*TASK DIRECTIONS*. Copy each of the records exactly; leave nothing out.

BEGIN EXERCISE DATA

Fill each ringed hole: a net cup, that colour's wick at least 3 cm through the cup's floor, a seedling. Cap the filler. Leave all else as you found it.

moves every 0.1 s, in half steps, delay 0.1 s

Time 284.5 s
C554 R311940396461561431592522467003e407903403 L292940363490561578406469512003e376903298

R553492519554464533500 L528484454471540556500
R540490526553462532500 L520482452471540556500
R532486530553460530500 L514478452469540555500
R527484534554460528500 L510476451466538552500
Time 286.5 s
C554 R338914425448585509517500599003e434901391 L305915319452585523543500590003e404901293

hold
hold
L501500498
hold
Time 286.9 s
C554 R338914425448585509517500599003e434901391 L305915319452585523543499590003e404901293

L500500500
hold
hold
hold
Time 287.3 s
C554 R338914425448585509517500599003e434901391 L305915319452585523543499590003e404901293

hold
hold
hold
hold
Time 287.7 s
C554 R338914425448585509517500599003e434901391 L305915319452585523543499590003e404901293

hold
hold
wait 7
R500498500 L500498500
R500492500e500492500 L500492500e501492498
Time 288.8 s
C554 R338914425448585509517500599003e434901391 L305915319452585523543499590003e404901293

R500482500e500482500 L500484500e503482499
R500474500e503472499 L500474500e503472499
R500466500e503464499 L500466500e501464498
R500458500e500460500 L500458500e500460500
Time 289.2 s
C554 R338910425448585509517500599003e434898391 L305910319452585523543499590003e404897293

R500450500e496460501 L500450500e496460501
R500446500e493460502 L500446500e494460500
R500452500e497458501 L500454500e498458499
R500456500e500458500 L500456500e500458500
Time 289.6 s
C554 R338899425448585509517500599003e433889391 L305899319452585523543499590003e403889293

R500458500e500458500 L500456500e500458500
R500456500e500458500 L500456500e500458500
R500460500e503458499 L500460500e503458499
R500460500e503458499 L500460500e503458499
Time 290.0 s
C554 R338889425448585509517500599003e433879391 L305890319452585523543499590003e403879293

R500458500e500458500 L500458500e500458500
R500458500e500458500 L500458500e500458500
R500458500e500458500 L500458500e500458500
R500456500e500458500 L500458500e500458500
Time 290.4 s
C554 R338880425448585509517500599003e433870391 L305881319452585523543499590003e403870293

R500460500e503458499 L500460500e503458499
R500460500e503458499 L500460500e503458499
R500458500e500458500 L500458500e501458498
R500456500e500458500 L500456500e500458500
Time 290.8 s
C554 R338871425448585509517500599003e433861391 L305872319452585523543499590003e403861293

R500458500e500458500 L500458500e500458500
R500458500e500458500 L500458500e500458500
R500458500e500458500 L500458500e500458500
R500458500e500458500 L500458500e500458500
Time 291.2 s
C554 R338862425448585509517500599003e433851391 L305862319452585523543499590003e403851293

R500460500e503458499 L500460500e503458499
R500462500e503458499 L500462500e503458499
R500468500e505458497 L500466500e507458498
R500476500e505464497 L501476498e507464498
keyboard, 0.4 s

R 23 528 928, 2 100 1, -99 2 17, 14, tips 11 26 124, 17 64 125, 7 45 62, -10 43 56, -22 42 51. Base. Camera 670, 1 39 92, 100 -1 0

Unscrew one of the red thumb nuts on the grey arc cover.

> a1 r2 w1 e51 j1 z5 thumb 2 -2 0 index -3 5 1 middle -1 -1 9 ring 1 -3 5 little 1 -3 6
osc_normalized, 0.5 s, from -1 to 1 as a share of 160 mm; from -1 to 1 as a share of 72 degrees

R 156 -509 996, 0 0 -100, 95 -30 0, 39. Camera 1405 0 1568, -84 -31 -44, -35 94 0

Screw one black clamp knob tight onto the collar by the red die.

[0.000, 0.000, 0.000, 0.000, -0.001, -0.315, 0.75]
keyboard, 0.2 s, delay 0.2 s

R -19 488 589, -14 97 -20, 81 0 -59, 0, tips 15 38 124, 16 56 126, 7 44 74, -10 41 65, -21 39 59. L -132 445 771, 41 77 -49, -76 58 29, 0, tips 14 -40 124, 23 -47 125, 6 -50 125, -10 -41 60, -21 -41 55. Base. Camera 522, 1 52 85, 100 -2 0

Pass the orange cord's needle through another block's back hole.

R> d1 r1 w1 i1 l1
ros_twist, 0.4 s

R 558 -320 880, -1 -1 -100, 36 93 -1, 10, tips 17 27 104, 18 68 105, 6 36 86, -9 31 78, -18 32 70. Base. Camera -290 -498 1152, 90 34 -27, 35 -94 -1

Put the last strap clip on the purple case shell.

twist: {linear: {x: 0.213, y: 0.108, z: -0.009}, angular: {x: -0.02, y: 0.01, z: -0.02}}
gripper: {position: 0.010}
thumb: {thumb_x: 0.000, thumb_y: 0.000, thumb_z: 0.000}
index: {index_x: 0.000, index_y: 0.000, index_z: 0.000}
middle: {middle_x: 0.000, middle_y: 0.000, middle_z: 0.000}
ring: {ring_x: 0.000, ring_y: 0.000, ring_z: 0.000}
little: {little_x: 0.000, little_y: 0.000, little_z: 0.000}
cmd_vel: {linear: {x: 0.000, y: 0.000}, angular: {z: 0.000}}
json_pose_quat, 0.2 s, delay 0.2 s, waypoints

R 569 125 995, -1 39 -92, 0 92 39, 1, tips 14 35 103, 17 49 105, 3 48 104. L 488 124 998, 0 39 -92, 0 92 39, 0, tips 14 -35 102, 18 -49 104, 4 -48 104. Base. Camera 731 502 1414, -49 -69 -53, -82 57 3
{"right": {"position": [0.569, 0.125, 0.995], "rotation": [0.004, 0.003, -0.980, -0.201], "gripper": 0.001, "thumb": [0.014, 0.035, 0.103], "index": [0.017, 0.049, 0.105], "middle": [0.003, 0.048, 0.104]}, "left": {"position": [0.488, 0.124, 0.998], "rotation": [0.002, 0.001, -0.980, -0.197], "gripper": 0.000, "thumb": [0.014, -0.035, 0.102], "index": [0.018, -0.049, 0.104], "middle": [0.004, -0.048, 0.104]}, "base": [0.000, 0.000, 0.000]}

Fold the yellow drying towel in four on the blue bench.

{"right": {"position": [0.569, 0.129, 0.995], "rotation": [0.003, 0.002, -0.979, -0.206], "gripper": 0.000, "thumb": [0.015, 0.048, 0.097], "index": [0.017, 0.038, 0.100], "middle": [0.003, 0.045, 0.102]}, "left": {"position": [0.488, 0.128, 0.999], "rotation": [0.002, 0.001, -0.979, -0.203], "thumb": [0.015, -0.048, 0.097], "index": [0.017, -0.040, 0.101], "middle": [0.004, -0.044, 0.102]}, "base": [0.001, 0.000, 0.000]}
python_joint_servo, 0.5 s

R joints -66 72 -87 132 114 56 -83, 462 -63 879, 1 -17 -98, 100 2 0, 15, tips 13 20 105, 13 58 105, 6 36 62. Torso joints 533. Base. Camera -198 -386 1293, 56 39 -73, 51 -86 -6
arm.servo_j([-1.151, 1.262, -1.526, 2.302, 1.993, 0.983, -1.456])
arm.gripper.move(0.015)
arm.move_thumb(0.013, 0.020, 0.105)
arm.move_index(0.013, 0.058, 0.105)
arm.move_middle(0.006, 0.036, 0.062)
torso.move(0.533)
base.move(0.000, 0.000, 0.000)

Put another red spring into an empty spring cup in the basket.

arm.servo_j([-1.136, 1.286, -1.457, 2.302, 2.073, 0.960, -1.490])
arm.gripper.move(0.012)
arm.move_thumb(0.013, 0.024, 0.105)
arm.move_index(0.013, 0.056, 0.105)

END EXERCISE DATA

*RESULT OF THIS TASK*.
Fill each ringed hole: a net cup, that colour's wick at least 3 cm through the cup's floor, a seedling. Cap the filler. Leave all else as you found it.

moves every 0.1 s, in half steps, delay 0.1 s

Time 284.5 s
C554 R311940396461561431592522467003e407903403 L292940363490561578406469512003e376903298

R553492519554464533500 L528484454471540556500
R540490526553462532500 L520482452471540556500
R532486530553460530500 L514478452469540555500
R527484534554460528500 L510476451466538552500
Time 286.5 s
C554 R338914425448585509517500599003e434901391 L305915319452585523543500590003e404901293

hold
hold
L501500498
hold
Time 286.9 s
C554 R338914425448585509517500599003e434901391 L305915319452585523543499590003e404901293

L500500500
hold
hold
hold
Time 287.3 s
C554 R338914425448585509517500599003e434901391 L305915319452585523543499590003e404901293

hold
hold
hold
hold
Time 287.7 s
C554 R338914425448585509517500599003e434901391 L305915319452585523543499590003e404901293

hold
hold
wait 7
R500498500 L500498500
R500492500e500492500 L500492500e501492498
Time 288.8 s
C554 R338914425448585509517500599003e434901391 L305915319452585523543499590003e404901293

R500482500e500482500 L500484500e503482499
R500474500e503472499 L500474500e503472499
R500466500e503464499 L500466500e501464498
R500458500e500460500 L500458500e500460500
Time 289.2 s
C554 R338910425448585509517500599003e434898391 L305910319452585523543499590003e404897293

R500450500e496460501 L500450500e496460501
R500446500e493460502 L500446500e494460500
R500452500e497458501 L500454500e498458499
R500456500e500458500 L500456500e500458500
Time 289.6 s
C554 R338899425448585509517500599003e433889391 L305899319452585523543499590003e403889293

R500458500e500458500 L500456500e500458500
R500456500e500458500 L500456500e500458500
R500460500e503458499 L500460500e503458499
R500460500e503458499 L500460500e503458499
Time 290.0 s
C554 R338889425448585509517500599003e433879391 L305890319452585523543499590003e403879293

R500458500e500458500 L500458500e500458500
R500458500e500458500 L500458500e500458500
R500458500e500458500 L500458500e500458500
R500456500e500458500 L500458500e500458500
Time 290.4 s
C554 R338880425448585509517500599003e433870391 L305881319452585523543499590003e403870293

R500460500e503458499 L500460500e503458499
R500460500e503458499 L500460500e503458499
R500458500e500458500 L500458500e501458498
R500456500e500458500 L500456500e500458500
Time 290.8 s
C554 R338871425448585509517500599003e433861391 L305872319452585523543499590003e403861293

R500458500e500458500 L500458500e500458500
R500458500e500458500 L500458500e500458500
R500458500e500458500 L500458500e500458500
R500458500e500458500 L500458500e500458500
Time 291.2 s
C554 R338862425448585509517500599003e433851391 L305862319452585523543499590003e403851293

R500460500e503458499 L500460500e503458499
R500462500e503458499 L500462500e503458499
R500468500e505458497 L500466500e507458498
R500476500e505464497 L501476498e507464498
keyboard, 0.4 s

R 23 528 928, 2 100 1, -99 2 17, 14, tips 11 26 124, 17 64 125, 7 45 62, -10 43 56, -22 42 51. Base. Camera 670, 1 39 92, 100 -1 0

Unscrew one of the red thumb nuts on the grey arc cover.

> a1 r2 w1 e51 j1 z5 thumb 2 -2 0 index -3 5 1 middle -1 -1 9 ring 1 -3 5 little 1 -3 6
osc_normalized, 0.5 s, from -1 to 1 as a share of 160 mm; from -1 to 1 as a share of 72 degrees

R 156 -509 996, 0 0 -100, 95 -30 0, 39. Camera 1405 0 1568, -84 -31 -44, -35 94 0

Screw one black clamp knob tight onto the collar by the red die.

[0.000, 0.000, 0.000, 0.000, -0.001, -0.315, 0.75]
keyboard, 0.2 s, delay 0.2 s

R -19 488 589, -14 97 -20, 81 0 -59, 0, tips 15 38 124, 16 56 126, 7 44 74, -10 41 65, -21 39 59. L -132 445 771, 41 77 -49, -76 58 29, 0, tips 14 -40 124, 23 -47 125, 6 -50 125, -10 -41 60, -21 -41 55. Base. Camera 522, 1 52 85, 100 -2 0

Pass the orange cord's needle through another block's back hole.

R> d1 r1 w1 i1 l1
ros_twist, 0.4 s

R 558 -320 880, -1 -1 -100, 36 93 -1, 10, tips 17 27 104, 18 68 105, 6 36 86, -9 31 78, -18 32 70. Base. Camera -290 -498 1152, 90 34 -27, 35 -94 -1

Put the last strap clip on the purple case shell.

twist: {linear: {x: 0.213, y: 0.108, z: -0.009}, angular: {x: -0.02, y: 0.01, z: -0.02}}
gripper: {position: 0.010}
thumb: {thumb_x: 0.000, thumb_y: 0.000, thumb_z: 0.000}
index: {index_x: 0.000, index_y: 0.000, index_z: 0.000}
middle: {middle_x: 0.000, middle_y: 0.000, middle_z: 0.000}
ring: {ring_x: 0.000, ring_y: 0.000, ring_z: 0.000}
little: {little_x: 0.000, little_y: 0.000, little_z: 0.000}
cmd_vel: {linear: {x: 0.000, y: 0.000}, angular: {z: 0.000}}
json_pose_quat, 0.2 s, delay 0.2 s, waypoints

R 569 125 995, -1 39 -92, 0 92 39, 1, tips 14 35 103, 17 49 105, 3 48 104. L 488 124 998, 0 39 -92, 0 92 39, 0, tips 14 -35 102, 18 -49 104, 4 -48 104. Base. Camera 731 502 1414, -49 -69 -53, -82 57 3
{"right": {"position": [0.569, 0.125, 0.995], "rotation": [0.004, 0.003, -0.980, -0.201], "gripper": 0.001, "thumb": [0.014, 0.035, 0.103], "index": [0.017, 0.049, 0.105], "middle": [0.003, 0.048, 0.104]}, "left": {"position": [0.488, 0.124, 0.998], "rotation": [0.002, 0.001, -0.980, -0.197], "gripper": 0.000, "thumb": [0.014, -0.035, 0.102], "index": [0.018, -0.049, 0.104], "middle": [0.004, -0.048, 0.104]}, "base": [0.000, 0.000, 0.000]}

Fold the yellow drying towel in four on the blue bench.

{"right": {"position": [0.569, 0.129, 0.995], "rotation": [0.003, 0.002, -0.979, -0.206], "gripper": 0.000, "thumb": [0.015, 0.048, 0.097], "index": [0.017, 0.038, 0.100], "middle": [0.003, 0.045, 0.102]}, "left": {"position": [0.488, 0.128, 0.999], "rotation": [0.002, 0.001, -0.979, -0.203], "thumb": [0.015, -0.048, 0.097], "index": [0.017, -0.040, 0.101], "middle": [0.004, -0.044, 0.102]}, "base": [0.001, 0.000, 0.000]}
python_joint_servo, 0.5 s

R joints -66 72 -87 132 114 56 -83, 462 -63 879, 1 -17 -98, 100 2 0, 15, tips 13 20 105, 13 58 105, 6 36 62. Torso joints 533. Base. Camera -198 -386 1293, 56 39 -73, 51 -86 -6
arm.servo_j([-1.151, 1.262, -1.526, 2.302, 1.993, 0.983, -1.456])
arm.gripper.move(0.015)
arm.move_thumb(0.013, 0.020, 0.105)
arm.move_index(0.013, 0.058, 0.105)
arm.move_middle(0.006, 0.036, 0.062)
torso.move(0.533)
base.move(0.000, 0.000, 0.000)

Put another red spring into an empty spring cup in the basket.

arm.servo_j([-1.136, 1.286, -1.457, 2.302, 2.073, 0.960, -1.490])
arm.gripper.move(0.012)
arm.move_thumb(0.013, 0.024, 0.105)
arm.move_index(0.013, 0.056, 0.105)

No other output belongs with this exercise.